11 janvier 2018

Tolérance des oiseaux à nos rudes hivers

Après le froid polaire, la pluie et le verglas, du froid et de la neige en fin de semaine... Encore trois mois de capricieuse météo. Si au moins, à l'instar des mésanges, l'hiver nous rendait plus intelligents...! 

Saut périlleux (Montréal). Photo : Charles Contant, ICI Radio-Canada

Après des pluies diluviennes, des coulées de boue dans la région de Santa Barbara en Californie. Une voiture coincée à Montecito. Photo : Reuters / Handout

J’ai vu quelques mésanges hier – elles ont survécu aux -25/30C. Ouf.

Voici pourquoi ces minuscules boules de plumes réussissent leur parcours du combattant. En tout cas si vous pouvez les fournir en graines de tournesol, ne vous gênez pas! 

Comment les oiseaux survivent à l’hiver glacial du Canada
Publié le jeudi 28 décembre 2017

Les oiseaux ont dû trouver leurs propres méthodes pour survivre aux températures glaciales. Selon le naturaliste Brian Keating, ils ont trois options : «migrer, hiberner ou tolérer» le froid.

L’hiver, les mésanges survivent en mangeant autant de nourriture grasse que possible (comme des graines de tournesol), avant de se blottir toutes ensemble la nuit.
   «Pendant les nuits les plus glaciales, quand il y a du givre, elles entrent en hypothermie, précise le naturaliste Brian Keating. La température de leur corps baisse et elles le tolèrent.»
   Quand le mercure baisse sous les -30 degrés Celsius, certaines mésanges trouvent aussi refuge sous la neige.

Plus intelligentes l’hiver

Mésange à tête noire. Photo : © Michel Bury (photographe québécois).

Les mésanges entrent en hypothermie pendant les nuits les plus glaciales de l'hiver.

Les mésanges deviennent plus intelligentes lorsque le froid s’installe, pour qu’elles puissent se souvenir des endroits où trouver de la nourriture.
   Myrna Pearman, une naturaliste de Red Deer, explique dans son livre Beauty Everywhere que l’hippocampe des mésanges, soit la partie du cerveau responsable de la mémoire et de l’organisation spatiale, s’accroît de 30 % chaque automne.

Quant au gibier d’eau, comme les bernaches du Canada, il possède un atout supplémentaire qui empêche ses pattes de geler sur la glace quand il fait trop froid.

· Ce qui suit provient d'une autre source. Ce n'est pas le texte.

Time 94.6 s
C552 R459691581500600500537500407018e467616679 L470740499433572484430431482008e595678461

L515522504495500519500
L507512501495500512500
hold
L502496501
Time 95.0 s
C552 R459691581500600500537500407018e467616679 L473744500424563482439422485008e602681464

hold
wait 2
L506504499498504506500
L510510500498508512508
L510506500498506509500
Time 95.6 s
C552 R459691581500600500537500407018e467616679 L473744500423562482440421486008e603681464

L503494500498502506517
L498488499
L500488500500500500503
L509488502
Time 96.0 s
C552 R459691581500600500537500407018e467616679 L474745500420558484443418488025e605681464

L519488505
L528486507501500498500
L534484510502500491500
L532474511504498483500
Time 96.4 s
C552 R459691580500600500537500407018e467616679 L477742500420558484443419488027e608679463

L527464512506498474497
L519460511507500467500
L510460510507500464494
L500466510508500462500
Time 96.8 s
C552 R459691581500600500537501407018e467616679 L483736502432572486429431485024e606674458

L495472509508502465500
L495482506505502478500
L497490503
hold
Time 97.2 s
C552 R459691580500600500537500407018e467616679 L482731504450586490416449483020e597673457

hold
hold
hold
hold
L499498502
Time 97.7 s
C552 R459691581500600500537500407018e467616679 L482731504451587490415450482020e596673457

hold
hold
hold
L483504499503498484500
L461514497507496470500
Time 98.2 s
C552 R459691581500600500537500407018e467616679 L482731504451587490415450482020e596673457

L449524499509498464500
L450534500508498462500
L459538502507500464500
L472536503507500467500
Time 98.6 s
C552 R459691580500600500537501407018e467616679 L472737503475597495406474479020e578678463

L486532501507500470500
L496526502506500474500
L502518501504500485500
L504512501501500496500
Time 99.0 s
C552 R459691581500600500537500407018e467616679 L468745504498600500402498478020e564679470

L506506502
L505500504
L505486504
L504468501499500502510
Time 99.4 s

Les bernaches du Canada ont une caractéristique physique qui empêche leurs pattes de geler sur la glace. Photo : John Rieti / CBC

«[Ces oiseaux bénéficient] du sang chaud de leurs artères qui enveloppe le sang des veines, avec des capillaires plus petits, comme un gant; cela leur permet de réchauffer le sang qui remonte dans leurs pattes et leurs jambes, explique Brian Keating. Comme ça, ils peuvent préserver cette chaleur précieuse et garder leur tronc au chaud.»

Le sizerin blanchâtre, champion de l’hiver

Mais le véritable champion de la survie dans des températures glaciales, c’est le sizerin blanchâtre, un oiseau minuscule qui se trouve dans la toundra en Eurasie et en Amérique du Nord.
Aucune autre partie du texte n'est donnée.